Directly: The main formula for the binomial distribution is the PMF, which calculates the probability of exactly k successes in n independent trials with a constant probability of success p:

$ P(X = k) = p^k (1-p)^{n-k} $

Where:

$\binom{n}{k} = \frac{n!}{k!(n-k)!}$ is the binomial coefficient (the number of ways to choose k successes from n trials).

Assumptions: Independent trials, binary outcome (success/failure), fixed n, constant p.

Example

Example: The distribution for n=10, p=0.5 (coin flips), is visualized as a symmetrical bar plot with a peak at k=5. Probability: P(k=5) ≈ 0.246.

Relevance: Illustrate probability balance.

library(ggplot2)

# Parameter contoh dari video
n <- 10
p <- 0.5

# Count PMF
k <- 0:n
pmf <- dbinom(k, size = n, prob = p)

# Data frame
df <- data.frame(k = k, pmf = pmf)

# Plot
ggplot(df, aes(x = k, y = pmf)) +
  geom_bar(stat = "identity", fill = "skyblue", alpha = 0.7) +
  labs(title = paste("Distribution Binomial (n =", n, ", p =", p, ")"),
       x = "Number of Succesess (k)",
       y = "Probabilitas") +
  theme_minimal() +
  scale_x_continuous(breaks = k)

Another example: n=20, p=0.3 (probability of rain), skewed right with mode at k≈6.

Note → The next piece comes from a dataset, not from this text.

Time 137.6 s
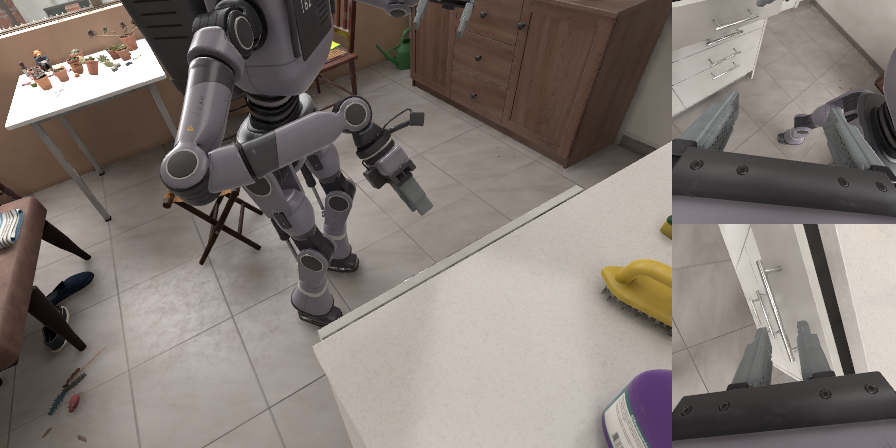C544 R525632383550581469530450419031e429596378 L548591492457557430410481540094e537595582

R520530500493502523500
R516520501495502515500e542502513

Relevance: Shows how p affects shape, useful for predictions such as business models.

library(ggplot2)

# Functions for binomial plots
plot_binom <- function(n, p) {
  k <- 0:n
  pmf <- dbinom(k, size = n, prob = p)
  df <- data.frame(k = k, pmf = pmf)
  ggplot(df, aes(x = k, y = pmf)) +
    geom_bar(stat = "identity", fill = "skyblue", alpha = 0.7) +
    labs(title = paste("Distribution Binomial (n =", n, ", p =", p, ")"),
         x = "Number of Succesess (k)", y = "Probabilitas") +
    theme_minimal() +
    scale_x_continuous(breaks = k)
}

# Multiple visuals: one example
plot_binom(20, 0.2)  # Skewed

References

[1] Ross, S. M. (2014). A First Course in Probability (9th ed.). Pearson. (Bab 2: Sample Spaces & Events)

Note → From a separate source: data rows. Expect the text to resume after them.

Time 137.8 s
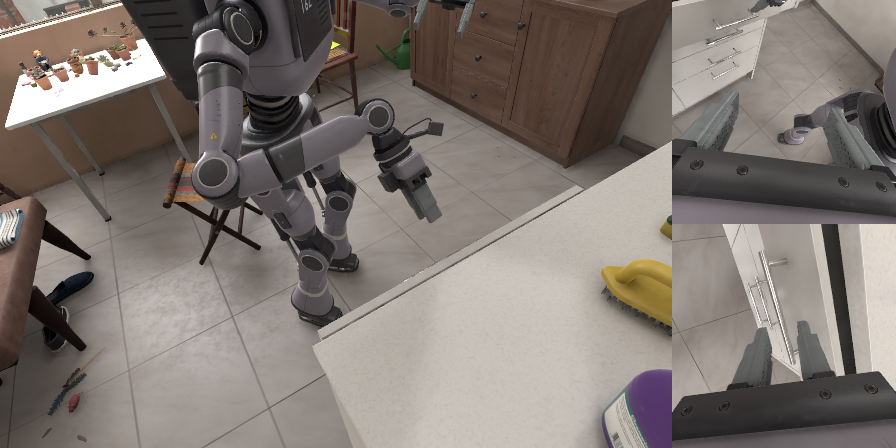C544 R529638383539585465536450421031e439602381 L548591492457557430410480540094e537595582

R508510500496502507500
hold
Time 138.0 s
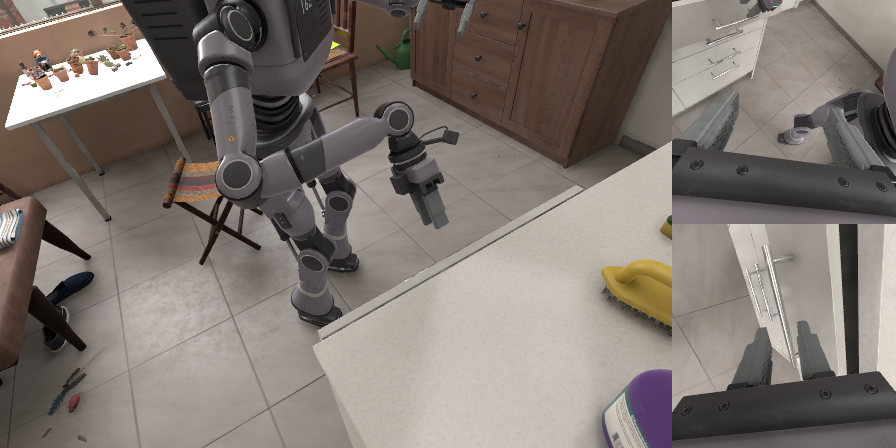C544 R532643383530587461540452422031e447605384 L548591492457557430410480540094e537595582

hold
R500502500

[2] Professor Leonard. (2019). Probability, Sample Spaces, and the Complement Rule

[3] LibreTexts Statistics. (2023). Complement Rule

[4] Grinstead, C. M., & Snell, J. L. (n.d.). Introduction to Probability. Dartmouth College.

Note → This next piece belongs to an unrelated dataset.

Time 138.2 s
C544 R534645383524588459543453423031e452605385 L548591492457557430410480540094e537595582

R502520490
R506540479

[5] Evans, M. J., & Rosenthal, J. S. (n.d.). Probability and Statistics: The Science of Uncertainty.

[6] Jaynes, E. T. (2003). Probability Theory: The Logic of Science. Cambridge University Press.

[7] Grimmett & Welsh — Probability: An Introduction Fokus: Ch. 1-3 (basic probability space, union axioms)

[8] Bertsekas & Tsitsiklis — Introduction to Probability Fokus: Ch. 1 (union formula), Ch. 2 (conditional probability)

[9] Ross, S.M. (2019). Introduction to Probability Models (12th ed.).

[10] Blitzstein, J. K., & Hwang, J. (2019). Introduction to probability (2nd ed.). CRC Press.

[11] Gnedenko, B. V. (1962). The theory of probability (translated)

[12] Mendenhall, W., Beaver, R. J., & Beaver, B. M. (2020). Introduction to probability and statistics (15th ed.)

[13] Wickham, H., Çetinkaya-Rundel, M., & Grolemund, G. (2023). R for data science (2nd ed.). O’Reilly Media.